There are other more complex solutions that involve changing the lens barrel design with
types of baffles. Stray light reduction methods could be catagorized as specular vs. diffuse.
Specular solutions of trapping the light into more bounces can be more effective and more
resistant to contamination. However they can also be more complex, and have tighter
tolerances.
If the entire interior of the barrel were threaded, this would effectively increase the surface
area and act as a series of light traps. Thus there would be more black area to absorb the light.
A similar effect would be to include baffles. These baffles could be basic rings placed along
the length of the barrel that trap light. However, this would require changing the initial
design. The nice thing about using diffuse black surfaces is that we are not adding any parts;
the drawing would still look the same except for the note about surface properties.
Scatter metric - BRDF
The most complete metric of scatter is the Bi-directional Reflectance Distribution Function
(BRDF).
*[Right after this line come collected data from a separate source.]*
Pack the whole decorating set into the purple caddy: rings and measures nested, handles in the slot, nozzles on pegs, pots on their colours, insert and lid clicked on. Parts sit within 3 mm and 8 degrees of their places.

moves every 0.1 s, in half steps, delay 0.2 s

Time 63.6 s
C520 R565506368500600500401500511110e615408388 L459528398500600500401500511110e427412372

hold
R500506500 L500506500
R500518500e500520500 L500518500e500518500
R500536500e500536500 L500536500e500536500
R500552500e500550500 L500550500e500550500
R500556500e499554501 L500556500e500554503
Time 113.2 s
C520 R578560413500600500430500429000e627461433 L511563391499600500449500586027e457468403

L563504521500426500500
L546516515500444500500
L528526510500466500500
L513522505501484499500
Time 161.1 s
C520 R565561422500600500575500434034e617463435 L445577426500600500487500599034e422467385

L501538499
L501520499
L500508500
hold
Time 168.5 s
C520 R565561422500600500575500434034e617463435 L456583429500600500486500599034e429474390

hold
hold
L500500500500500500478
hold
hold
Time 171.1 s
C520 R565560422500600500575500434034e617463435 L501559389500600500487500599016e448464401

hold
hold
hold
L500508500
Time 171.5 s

The nomenclature can be credited to Nicodemus in 1977 [2]. BRDF is the ratio of
the scattered radiance (L~W/cm2 sr) to the incident irradiance (E~W/cm2). It can be thought
of as reflectance per solid angle. It is a function of the incident angle and scatter angle. It is
similar to intensity (W/sr) except the numerator is just reflectance, which is a unitless number
from 0 to 1. For a specular mirror, the reflectance is near 1 at the specular angle and the beam
has a very small solid angle (much less than 1). Thus, at the specular angle the BRDF can be
very high (1e5-1e6). For the same surface, the BRDF at angles away from the specular angle
can be very low (1e-3-1e-4). But for a diffuse surface the BRDF is somewhat constant over
angle.
A very diffuse surface, where there is no increase in power at the specular angle is known as a
lambertian surface. Thus the scattered power falls off only as the cosine of the angle. This is
because the apparent size of the beam footprint on the surface falls of as a cosine of the angle.
The BRDF of a lambertian surface is constant at 1/π. This is shown in Appendix A.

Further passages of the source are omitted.